Personally, in the case of Milks, rather than “phenomenal” analogies, I would emphasise a much more “structural” and fundamental “signature”, which originates from the feeding methods inherent in breastfeeding in mammals: a process that involves a relationship with the mother that lasts for months, if not years, and develops a mother-child “symbiosis” that is fundamental for the first months of life. Physiologically – or at least this is how it should be – the new individual “weans” itself to become increasingly autonomous in life, to complete what Jung called the process of “individuation”, i.e. a continuous transformation of one’s individuality that characterises all existence. In his book Psychological Types, Jung writes, among many interesting observations: ‘… Individuation is always more or less in conflict with collective norms, since it is separation and differentiation from the general and the development of the particular; not, however, of a sought-after particularity, but of a particularity already a priori founded in the natural disposition’.
Well, in infants, the “particularity based on their natural disposition” is eclipsed by the need for loyalty to their mother and family context, albeit with the sometimes very clear awareness of the castrating bond that is created. At the same time, there is a strong desire to break free, which generates intense inner conflict. This results in a form of emotional dependence that leads to strong neurotic inhibitions, painful inner conflict and equally painful aggression. In some cases, especially where the context is based on factors that are (at least apparently) highly emotional, marked aspects of self-effacement emerge.
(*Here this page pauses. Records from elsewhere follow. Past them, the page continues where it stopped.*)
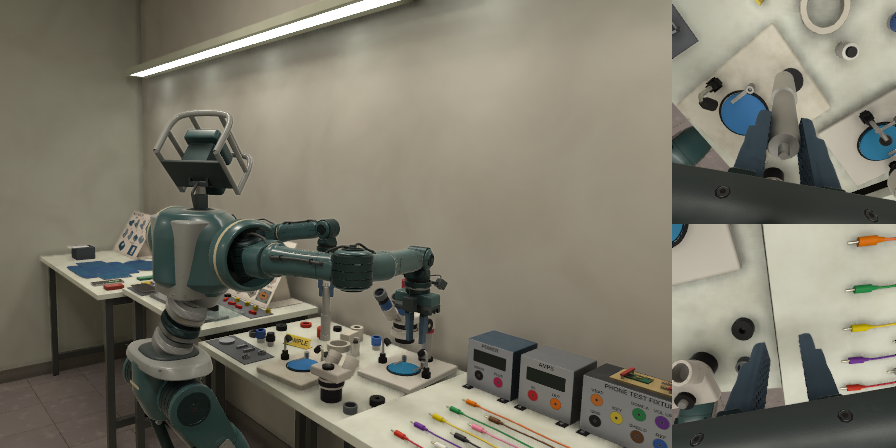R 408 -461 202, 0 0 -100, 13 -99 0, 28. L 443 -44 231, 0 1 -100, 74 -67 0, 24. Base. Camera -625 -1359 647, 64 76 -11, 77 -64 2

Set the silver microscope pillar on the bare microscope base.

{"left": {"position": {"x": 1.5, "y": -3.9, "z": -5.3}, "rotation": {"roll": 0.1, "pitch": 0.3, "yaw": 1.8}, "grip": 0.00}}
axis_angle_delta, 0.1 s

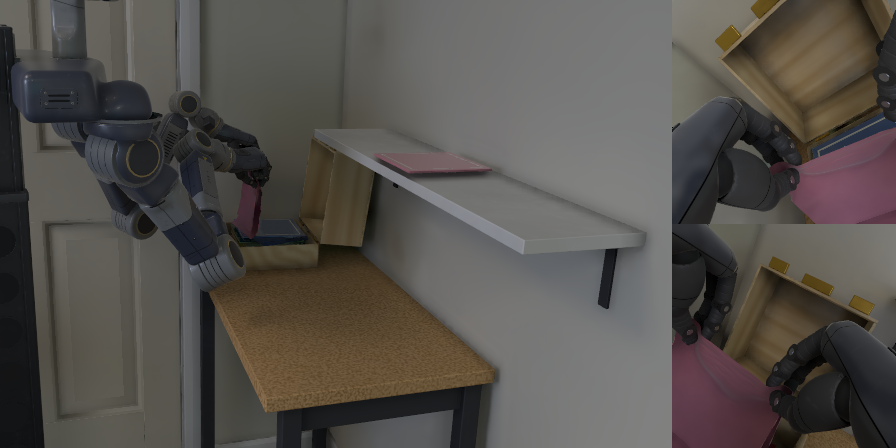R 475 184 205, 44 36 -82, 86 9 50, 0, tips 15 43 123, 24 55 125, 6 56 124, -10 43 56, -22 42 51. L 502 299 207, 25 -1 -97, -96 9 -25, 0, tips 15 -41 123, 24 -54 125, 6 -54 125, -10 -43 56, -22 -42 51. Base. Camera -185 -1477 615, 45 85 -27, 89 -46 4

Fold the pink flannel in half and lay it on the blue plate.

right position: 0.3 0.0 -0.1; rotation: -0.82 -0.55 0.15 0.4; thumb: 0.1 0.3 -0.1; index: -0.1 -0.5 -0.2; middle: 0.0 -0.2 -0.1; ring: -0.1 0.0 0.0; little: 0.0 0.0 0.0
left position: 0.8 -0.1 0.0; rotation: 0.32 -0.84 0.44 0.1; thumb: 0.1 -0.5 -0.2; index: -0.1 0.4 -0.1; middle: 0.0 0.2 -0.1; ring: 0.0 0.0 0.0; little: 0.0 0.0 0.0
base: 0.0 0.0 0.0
If we were to use the language of neuroendocrine mediators, I would define these behaviours as “prolactinic” and “oxytocinic”: that is, we find an excessive commitment to “taking care” of others, children, family, friends and patients, to the detriment of one’s own personal needs. In other cases, elements of aggression prevail, which are all the more repressed the stronger the insecurity, abandonment and self-castration. The self-sacrificing attitude clearly plays a compensatory role, but in the end it is not very adaptive, because it is based on blocking the process of individuation.
On the other hand, I would like to make a small digression in terms of neuroendocrine profiles: the type oriented towards the pleasure of “living physically in the body” and self-protection is mediated above all by serotonin, the most important neurotransmitter that allows us to feel pleasure in the physical body, such as food, sleep, sex and physical activity. If we consider that 90% of serotonin is produced in the intestine and that it is one of the main causes of headaches, the general picture of Milks finds some very interesting somatic correlates.
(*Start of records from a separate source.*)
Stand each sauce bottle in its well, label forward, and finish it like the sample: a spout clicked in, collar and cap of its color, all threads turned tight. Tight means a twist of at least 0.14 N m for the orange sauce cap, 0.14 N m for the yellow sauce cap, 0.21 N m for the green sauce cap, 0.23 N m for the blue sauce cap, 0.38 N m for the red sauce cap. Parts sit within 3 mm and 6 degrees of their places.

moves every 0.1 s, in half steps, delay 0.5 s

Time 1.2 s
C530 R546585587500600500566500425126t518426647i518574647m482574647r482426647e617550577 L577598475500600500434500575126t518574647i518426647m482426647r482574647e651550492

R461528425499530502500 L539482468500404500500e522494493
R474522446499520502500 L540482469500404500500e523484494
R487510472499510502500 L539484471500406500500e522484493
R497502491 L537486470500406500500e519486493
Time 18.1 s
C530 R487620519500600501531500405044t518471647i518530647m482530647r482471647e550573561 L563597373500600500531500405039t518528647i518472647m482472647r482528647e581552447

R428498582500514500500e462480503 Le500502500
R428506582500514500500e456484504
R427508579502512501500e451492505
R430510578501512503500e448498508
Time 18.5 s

There are many aspects I would like to highlight, the result of hours and hours of meetings and exchanges with many colleagues who have formed a wonderful study group around Massimo. I will limit myself to one last observation that I consider fundamental and that emerges constantly from Mangialavori’s cases: the “pathway”.
The aim of our homeopathic therapy is not limited to symptomatic and localised improvements: in the case of a good simillimum, the “process” begins whereby people, albeit at the cost of inner crises, resume their life journey.
I would like to thank Massimo Mangialavori for his contributions to the homeopathic community and to medicine as a whole.